I wish I wasn't so short tempered because I feel bad after I fly off the handle about something so stupid.................I usually chalk it up to PMS. :)

Sunday, August 15, 2010

And she's off...............

So Big Brother bought my nephew a a motor bike. Sad story actually. No he didn't get hurt, or anything crazy like that. He can't grip the breaks on the handle bars......so he can't ride it. His hands are to small. I feel bad for him. But..........................


At least I can grip the breaks! ZOOM ZOOM!

Sunday, August 1, 2010

I've got CRABS!

The one bar near us, Tailgaters, does $1 a hard shell crab days on their deck....Monday, Tuesday, Wednesday.......almost EVERYDAY! And come on! $1 a crab. $1 of hard shell yummy GREATNESS! SIGN ME UP! So preggers, and Julie and i went last week.

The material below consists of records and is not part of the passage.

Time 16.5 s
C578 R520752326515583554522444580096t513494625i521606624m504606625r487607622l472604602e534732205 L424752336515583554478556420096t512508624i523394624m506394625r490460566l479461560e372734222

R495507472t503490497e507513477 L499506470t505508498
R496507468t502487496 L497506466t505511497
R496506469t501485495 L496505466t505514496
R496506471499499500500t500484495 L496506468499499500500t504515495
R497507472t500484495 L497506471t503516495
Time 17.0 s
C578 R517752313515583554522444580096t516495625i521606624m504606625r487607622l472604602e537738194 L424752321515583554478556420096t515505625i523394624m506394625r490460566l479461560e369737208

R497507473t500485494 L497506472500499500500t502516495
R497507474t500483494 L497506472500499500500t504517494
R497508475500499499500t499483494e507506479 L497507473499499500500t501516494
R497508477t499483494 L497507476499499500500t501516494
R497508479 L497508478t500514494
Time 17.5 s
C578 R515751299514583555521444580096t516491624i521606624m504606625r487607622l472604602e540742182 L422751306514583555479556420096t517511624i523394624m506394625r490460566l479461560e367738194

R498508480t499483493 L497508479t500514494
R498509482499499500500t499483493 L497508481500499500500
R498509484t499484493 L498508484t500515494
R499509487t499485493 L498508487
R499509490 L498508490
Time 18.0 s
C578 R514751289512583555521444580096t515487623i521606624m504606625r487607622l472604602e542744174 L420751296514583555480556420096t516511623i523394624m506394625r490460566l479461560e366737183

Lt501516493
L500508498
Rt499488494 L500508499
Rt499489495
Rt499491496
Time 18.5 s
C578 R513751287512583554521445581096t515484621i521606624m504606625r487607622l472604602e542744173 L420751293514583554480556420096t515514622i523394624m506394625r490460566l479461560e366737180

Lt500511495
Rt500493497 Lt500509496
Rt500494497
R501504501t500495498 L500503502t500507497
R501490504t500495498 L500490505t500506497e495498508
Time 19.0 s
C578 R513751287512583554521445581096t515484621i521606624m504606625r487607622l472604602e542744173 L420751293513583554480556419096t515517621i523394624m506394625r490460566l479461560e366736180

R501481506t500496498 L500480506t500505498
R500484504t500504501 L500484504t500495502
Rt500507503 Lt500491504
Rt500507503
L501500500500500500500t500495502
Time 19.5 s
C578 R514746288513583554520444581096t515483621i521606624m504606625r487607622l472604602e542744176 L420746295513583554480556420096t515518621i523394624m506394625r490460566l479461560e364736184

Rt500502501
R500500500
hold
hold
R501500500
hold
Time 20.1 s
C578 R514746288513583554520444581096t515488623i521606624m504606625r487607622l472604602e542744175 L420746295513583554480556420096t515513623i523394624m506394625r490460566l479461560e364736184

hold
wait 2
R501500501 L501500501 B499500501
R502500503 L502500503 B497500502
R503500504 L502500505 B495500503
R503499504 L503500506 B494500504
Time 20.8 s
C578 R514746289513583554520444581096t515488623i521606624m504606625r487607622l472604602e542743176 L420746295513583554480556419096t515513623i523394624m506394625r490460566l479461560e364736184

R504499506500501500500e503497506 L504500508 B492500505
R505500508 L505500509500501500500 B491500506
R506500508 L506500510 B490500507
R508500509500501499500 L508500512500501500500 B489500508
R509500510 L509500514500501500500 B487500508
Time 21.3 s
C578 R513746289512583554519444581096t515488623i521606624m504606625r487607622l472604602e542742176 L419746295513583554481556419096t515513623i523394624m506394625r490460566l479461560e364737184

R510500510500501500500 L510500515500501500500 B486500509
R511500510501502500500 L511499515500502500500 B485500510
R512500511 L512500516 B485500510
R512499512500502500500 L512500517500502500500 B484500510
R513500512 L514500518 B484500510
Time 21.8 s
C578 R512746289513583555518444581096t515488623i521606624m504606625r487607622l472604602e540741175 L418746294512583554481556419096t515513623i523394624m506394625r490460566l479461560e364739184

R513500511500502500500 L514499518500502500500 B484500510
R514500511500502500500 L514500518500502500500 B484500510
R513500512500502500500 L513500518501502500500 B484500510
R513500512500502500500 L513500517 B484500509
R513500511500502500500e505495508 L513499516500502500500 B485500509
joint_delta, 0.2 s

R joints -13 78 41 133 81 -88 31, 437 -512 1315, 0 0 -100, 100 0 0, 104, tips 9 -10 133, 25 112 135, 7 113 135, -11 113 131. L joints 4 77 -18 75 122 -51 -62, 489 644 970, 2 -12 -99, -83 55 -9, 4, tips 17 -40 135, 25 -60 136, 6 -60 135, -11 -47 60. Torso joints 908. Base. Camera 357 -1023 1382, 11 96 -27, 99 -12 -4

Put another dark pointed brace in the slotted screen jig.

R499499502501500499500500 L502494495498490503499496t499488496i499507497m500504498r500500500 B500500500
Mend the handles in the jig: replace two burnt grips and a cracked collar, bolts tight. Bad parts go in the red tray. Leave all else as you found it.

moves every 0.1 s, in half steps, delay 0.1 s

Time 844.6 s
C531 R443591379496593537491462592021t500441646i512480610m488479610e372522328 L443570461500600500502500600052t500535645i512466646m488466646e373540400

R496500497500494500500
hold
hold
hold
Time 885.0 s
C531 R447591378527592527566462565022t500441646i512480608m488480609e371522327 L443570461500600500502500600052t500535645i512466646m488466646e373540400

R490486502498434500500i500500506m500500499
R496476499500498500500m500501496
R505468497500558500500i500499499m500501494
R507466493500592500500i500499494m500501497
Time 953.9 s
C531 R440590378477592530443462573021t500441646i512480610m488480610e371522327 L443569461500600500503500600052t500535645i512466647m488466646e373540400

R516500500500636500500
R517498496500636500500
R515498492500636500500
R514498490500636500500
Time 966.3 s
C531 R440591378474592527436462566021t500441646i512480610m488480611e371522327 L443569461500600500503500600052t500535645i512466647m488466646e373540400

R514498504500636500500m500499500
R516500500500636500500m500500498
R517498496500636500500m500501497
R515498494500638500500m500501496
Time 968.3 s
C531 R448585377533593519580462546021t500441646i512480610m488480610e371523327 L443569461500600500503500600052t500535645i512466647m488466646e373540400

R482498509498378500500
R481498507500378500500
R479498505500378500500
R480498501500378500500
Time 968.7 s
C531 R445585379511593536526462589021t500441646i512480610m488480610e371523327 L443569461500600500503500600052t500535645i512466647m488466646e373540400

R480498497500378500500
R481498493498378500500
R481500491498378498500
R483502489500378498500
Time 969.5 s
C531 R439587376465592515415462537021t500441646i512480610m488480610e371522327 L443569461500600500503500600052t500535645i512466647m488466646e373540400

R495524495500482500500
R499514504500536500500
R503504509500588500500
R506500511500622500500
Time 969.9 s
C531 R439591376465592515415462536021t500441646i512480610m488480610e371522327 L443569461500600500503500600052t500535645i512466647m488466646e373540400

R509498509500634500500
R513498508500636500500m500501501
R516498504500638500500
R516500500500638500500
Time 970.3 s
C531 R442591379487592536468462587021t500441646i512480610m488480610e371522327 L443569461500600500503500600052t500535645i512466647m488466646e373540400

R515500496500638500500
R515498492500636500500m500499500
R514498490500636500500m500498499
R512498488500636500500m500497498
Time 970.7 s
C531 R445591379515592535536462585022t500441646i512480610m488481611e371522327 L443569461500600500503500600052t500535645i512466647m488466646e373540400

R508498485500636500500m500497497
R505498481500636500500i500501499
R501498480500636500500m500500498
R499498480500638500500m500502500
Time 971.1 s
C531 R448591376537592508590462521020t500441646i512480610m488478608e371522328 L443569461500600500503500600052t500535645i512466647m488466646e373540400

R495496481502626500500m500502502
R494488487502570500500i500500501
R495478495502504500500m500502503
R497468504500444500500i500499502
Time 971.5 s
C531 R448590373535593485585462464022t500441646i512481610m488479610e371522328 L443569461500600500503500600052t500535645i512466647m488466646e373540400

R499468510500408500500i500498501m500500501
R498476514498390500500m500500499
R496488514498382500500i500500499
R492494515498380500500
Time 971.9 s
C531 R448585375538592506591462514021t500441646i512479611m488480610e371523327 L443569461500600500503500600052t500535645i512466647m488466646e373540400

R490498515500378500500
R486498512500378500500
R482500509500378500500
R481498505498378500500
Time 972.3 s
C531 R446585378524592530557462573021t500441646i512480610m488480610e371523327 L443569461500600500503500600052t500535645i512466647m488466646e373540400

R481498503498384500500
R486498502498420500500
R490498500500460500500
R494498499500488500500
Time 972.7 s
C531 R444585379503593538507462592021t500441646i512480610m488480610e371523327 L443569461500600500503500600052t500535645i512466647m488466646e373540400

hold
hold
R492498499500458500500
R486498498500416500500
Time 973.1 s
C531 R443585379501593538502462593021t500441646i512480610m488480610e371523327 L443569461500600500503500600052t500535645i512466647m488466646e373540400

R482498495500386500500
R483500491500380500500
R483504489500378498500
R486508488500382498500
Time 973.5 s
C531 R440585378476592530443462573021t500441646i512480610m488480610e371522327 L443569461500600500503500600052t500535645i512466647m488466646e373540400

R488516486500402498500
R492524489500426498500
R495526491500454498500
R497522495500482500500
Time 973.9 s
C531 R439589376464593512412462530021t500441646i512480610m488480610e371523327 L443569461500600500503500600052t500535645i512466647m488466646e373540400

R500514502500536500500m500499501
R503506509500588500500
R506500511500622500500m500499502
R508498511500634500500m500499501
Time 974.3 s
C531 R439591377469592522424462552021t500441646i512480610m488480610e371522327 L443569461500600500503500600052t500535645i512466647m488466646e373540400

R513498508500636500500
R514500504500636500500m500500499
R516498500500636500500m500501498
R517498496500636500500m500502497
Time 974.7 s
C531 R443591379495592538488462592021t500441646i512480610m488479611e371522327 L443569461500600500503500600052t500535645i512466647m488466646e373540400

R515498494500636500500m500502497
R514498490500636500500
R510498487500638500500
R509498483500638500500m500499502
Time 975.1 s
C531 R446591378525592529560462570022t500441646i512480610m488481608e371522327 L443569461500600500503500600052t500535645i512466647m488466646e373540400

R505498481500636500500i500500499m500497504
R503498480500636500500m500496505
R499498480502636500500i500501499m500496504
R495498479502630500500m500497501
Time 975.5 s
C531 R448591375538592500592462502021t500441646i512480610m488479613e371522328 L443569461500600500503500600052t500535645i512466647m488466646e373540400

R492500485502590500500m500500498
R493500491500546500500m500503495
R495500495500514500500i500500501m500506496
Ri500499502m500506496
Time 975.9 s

It was nice, since we haven't logged much girl time" what with preggers going back to school and raising her 15 month old, Julie with her busy life at the family business and her dogs, and then there's me...............ME who is notorious for NOT having ANYTHING to occupied my time.......I've been busy. With my new BOYFRIEND. Yeah he's my boyfriend....it's official. We had the "talk" which I wasn't sure how it was supposed to go since the last time i had the "talk" it involved a note and the words "Do you want to be my boyfriend....circle YES or NO." So i did my best......and by best I mean tried to not act like an idiot. I only cracked one joke about "so now you have to give me your letter man jacket so i can wear it to lunch" oh yeah and this one....so i guess it was 2 jokes..."Does this mean i get to wear your class ring on a chain around my neck". See i didn't do to BAD.Anyways...back to my crab story. So the 3 of us went and had crabs Tuesday night....and they were tasty. BUT, they came with a whole BUNCH of rules. Please refer to the picture for details.


WOW. That's a lot of things to keep straight. But we did ok. No one kicked us out or anything at least.